Конан хотел было сбросить за борт к успевшего осточертеть ему мула, и дерзкого мальчишку, но тут он увидел, что Илльяна заулыбалась.

— Мое волшебство вряд ли поможет вам, — ответила она. — Но вы можете обратиться к моей сестре. Она выросла среди коней и знает о них куда больше моего.

Конан выругался и вернулся к гребцам, боровшимся с течением своенравного Шаймака. Теперь ими командовал Масуф — тот самый раб, который спас жизнь Илльяне. В кошельке паромщика кроме золотых монет Конан нашел и ключи от цепей, которыми рабы были прикованы к плоту. Он тут же освободил Масуфа, оказавшегося не только искусным воином, но и умелым капитаном. Под его началом рабам удалось подвести плот к берегу и сравнительно легко причалить.

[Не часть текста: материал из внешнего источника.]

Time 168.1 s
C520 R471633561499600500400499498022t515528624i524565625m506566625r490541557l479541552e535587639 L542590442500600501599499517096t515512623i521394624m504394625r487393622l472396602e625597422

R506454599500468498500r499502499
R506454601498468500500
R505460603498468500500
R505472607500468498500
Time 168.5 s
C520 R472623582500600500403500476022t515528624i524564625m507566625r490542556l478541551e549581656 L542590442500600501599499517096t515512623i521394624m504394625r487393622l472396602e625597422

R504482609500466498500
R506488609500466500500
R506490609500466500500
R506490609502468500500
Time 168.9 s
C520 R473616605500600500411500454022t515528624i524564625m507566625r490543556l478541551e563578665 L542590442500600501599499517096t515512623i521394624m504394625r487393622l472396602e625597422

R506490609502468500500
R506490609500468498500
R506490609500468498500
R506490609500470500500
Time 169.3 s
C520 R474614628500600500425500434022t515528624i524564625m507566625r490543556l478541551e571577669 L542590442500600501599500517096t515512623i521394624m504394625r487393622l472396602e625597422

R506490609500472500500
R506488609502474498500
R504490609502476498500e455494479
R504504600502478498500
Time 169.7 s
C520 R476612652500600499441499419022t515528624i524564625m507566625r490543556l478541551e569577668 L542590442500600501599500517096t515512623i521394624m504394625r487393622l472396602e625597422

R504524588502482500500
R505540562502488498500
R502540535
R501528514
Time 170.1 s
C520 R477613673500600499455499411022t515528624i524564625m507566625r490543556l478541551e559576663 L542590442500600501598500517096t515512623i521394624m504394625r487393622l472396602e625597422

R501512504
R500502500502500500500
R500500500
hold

— Мы опять в долгу у тебя, — сказала Илльяна, выбравшись на берег. Свободу мы тебе уже даровали. Теперь ты можешь просить у нас денег.

— Говорите потише, моя госпожа, — отозвался Масуф. — Уши могут быть даже у камней. Что до денег, то я вряд ли стану отказываться от них. Мне самому они не нужны, но если вы сможете выкупить рабыню Дессу у Кимона, что живет в Гале, я согласен стать вашим рабом по гроб жизни.

— Кто она тебе? — изумилась Раина.

— Мы были помолвлены с ней, но тут волею судеб мы обратились в рабов. Нас продавали порознь, при этом я отвечал за нее, а она — за меня. Если бы не это, мы или сбежали бы, или покончили бы с собой.

Конану, прошедшему рабство, настроения эти были знакомы.

— Почему же ты решил пойти против своего хозяина? Если Десса рабыня и поныне…

— Это ничего не меняет, — перебил его Масуф. — Десса — рабыня, и это значит, что Кимон может сделать с ней все, что угодно: захочет — убит, захочет — помилует. Разве ты сам не понимаешь этого?

— Мишрак послал нас в поход вовсе не для того, чтобы мы вызволяли рабов, — проворчал Конан.

— Но он не предполагал и того, что жизнью своей вы будете обязаны рабу, — ухмыльнулся Масуф. — Ты должен считать это знаком судьбы.

Конан показал Масуфу кулак и спросил:

— А как ты отнесешься к этому? Или, по-твоему, это тоже знак? Мы заедем в Галу и освободим твою Дессу, заплатив за нее золотом твоего бывшего хозяина. Только не подумай, что больше нам делать нечего. Дел у нас — хоть отбавляй. Ты и сам это скоро поймешь.